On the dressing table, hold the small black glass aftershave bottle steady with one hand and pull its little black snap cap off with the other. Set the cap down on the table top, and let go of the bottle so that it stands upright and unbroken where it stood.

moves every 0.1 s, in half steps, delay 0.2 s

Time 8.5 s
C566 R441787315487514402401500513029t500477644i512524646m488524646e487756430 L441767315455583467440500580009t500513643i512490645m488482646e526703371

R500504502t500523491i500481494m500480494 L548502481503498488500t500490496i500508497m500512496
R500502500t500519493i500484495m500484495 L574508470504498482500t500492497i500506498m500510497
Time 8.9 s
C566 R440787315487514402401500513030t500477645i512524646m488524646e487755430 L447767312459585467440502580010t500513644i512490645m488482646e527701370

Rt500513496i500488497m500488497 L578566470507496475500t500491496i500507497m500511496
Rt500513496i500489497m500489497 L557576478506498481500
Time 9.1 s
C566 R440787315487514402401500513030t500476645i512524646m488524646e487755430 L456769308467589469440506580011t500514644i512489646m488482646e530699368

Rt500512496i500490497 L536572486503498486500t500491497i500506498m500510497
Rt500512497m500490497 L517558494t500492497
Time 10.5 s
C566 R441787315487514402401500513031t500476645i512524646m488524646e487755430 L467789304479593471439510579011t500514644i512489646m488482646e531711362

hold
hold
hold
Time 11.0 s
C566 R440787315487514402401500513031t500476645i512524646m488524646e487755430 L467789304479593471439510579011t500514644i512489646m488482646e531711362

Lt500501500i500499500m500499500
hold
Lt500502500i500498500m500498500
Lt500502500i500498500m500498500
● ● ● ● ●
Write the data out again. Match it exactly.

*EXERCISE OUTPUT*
On the dressing table, hold the small black glass aftershave bottle steady with one hand and pull its little black snap cap off with the other. Set the cap down on the table top, and let go of the bottle so that it stands upright and unbroken where it stood.

moves every 0.1 s, in half steps, delay 0.2 s

Time 8.5 s
C566 R441787315487514402401500513029t500477644i512524646m488524646e487756430 L441767315455583467440500580009t500513643i512490645m488482646e526703371

R500504502t500523491i500481494m500480494 L548502481503498488500t500490496i500508497m500512496
R500502500t500519493i500484495m500484495 L574508470504498482500t500492497i500506498m500510497
Time 8.9 s
C566 R440787315487514402401500513030t500477645i512524646m488524646e487755430 L447767312459585467440502580010t500513644i512490645m488482646e527701370

Rt500513496i500488497m500488497 L578566470507496475500t500491496i500507497m500511496
Rt500513496i500489497m500489497 L557576478506498481500
Time 9.1 s
C566 R440787315487514402401500513030t500476645i512524646m488524646e487755430 L456769308467589469440506580011t500514644i512489646m488482646e530699368

Rt500512496i500490497 L536572486503498486500t500491497i500506498m500510497
Rt500512497m500490497 L517558494t500492497
Time 10.5 s
C566 R441787315487514402401500513031t500476645i512524646m488524646e487755430 L467789304479593471439510579011t500514644i512489646m488482646e531711362

hold
hold
hold
Time 11.0 s
C566 R440787315487514402401500513031t500476645i512524646m488524646e487755430 L467789304479593471439510579011t500514644i512489646m488482646e531711362

Lt500501500i500499500m500499500
hold
Lt500502500i500498500m500498500
Lt500502500i500498500m500498500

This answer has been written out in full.